Pictured to the left is Moises Naim. He has written a book called The End of Power. Bill Clinton recommends it. At least, that is what Richard Cohen says in a recent column

I haven't read Naim's book. I did read Cohen's review. 

As far as I can tell from the review, based on the examples that Cohen cites, the "problem" that Naim is discussing isn't so much that there has been an "end" to power. The problem is that the elite "leaders" and traditional authority figures who have wielded power in the past can no longer simply tell people what to do, and expect them to do it. This "end of power" phenomenon is being experienced by nations, and presidents, and political party leaders, and corporate executives. Again, this is what I gather from Cohen's description.

The "leaders" and the elite have lost power, but the power hasn't "ended." It's moved.

Parents used to tell their children what to do, and if questioned "why," the parents' response was "because I say so."

According to Naim, per Cohen, this is "maybe the most poignant loss of power," the product of a "change in mentality."

Are you telling me that's bad?

I haven't read Naim's book.
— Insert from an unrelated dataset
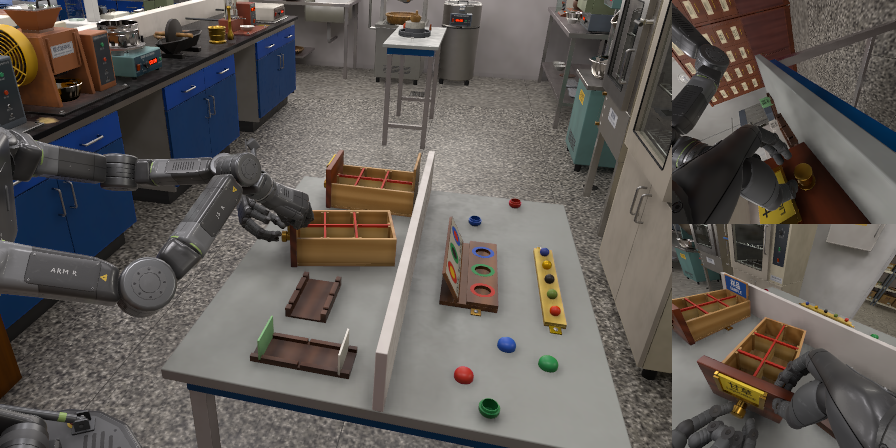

But from the examples provided in Cohen's review, I am not convinced that the "end of power" that Naim documents is such a bad thing. 

What would be bad would be a failure by ordinary people to grab hold of, generate, and use the power that is always available to each one of us, and that can specifically be mobilized when we act together.

As for the elites and the "leaders," I'm not shedding any tears.